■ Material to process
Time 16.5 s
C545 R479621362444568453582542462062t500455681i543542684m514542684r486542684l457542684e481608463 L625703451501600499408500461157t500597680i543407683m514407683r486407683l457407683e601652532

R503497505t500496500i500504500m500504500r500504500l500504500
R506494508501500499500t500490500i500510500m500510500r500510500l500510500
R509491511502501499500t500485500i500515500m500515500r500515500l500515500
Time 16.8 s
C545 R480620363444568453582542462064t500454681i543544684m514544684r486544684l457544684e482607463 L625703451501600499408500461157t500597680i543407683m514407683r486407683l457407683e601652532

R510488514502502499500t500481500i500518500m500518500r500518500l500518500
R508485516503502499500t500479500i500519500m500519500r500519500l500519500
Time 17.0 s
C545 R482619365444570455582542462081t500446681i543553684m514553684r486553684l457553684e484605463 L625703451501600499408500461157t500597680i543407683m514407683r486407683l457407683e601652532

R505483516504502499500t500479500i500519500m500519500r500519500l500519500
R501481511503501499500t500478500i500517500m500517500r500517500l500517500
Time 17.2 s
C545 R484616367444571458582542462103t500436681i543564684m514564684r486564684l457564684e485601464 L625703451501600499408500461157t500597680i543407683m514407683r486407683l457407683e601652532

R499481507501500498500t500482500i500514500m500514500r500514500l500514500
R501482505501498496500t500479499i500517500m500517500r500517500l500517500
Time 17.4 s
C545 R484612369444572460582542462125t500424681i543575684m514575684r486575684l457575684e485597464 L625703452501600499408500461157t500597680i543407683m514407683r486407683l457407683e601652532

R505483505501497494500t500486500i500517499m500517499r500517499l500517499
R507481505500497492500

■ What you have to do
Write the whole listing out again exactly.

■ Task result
Time 16.5 s
C545 R479621362444568453582542462062t500455681i543542684m514542684r486542684l457542684e481608463 L625703451501600499408500461157t500597680i543407683m514407683r486407683l457407683e601652532

R503497505t500496500i500504500m500504500r500504500l500504500
R506494508501500499500t500490500i500510500m500510500r500510500l500510500
R509491511502501499500t500485500i500515500m500515500r500515500l500515500
Time 16.8 s
C545 R480620363444568453582542462064t500454681i543544684m514544684r486544684l457544684e482607463 L625703451501600499408500461157t500597680i543407683m514407683r486407683l457407683e601652532

R510488514502502499500t500481500i500518500m500518500r500518500l500518500
R508485516503502499500t500479500i500519500m500519500r500519500l500519500
Time 17.0 s
C545 R482619365444570455582542462081t500446681i543553684m514553684r486553684l457553684e484605463 L625703451501600499408500461157t500597680i543407683m514407683r486407683l457407683e601652532

R505483516504502499500t500479500i500519500m500519500r500519500l500519500
R501481511503501499500t500478500i500517500m500517500r500517500l500517500
Time 17.2 s
C545 R484616367444571458582542462103t500436681i543564684m514564684r486564684l457564684e485601464 L625703451501600499408500461157t500597680i543407683m514407683r486407683l457407683e601652532

R499481507501500498500t500482500i500514500m500514500r500514500l500514500
R501482505501498496500t500479499i500517500m500517500r500517500l500517500
Time 17.4 s
C545 R484612369444572460582542462125t500424681i543575684m514575684r486575684l457575684e485597464 L625703452501600499408500461157t500597680i543407683m514407683r486407683l457407683e601652532

R505483505501497494500t500486500i500517499m500517499r500517499l500517499
R507481505500497492500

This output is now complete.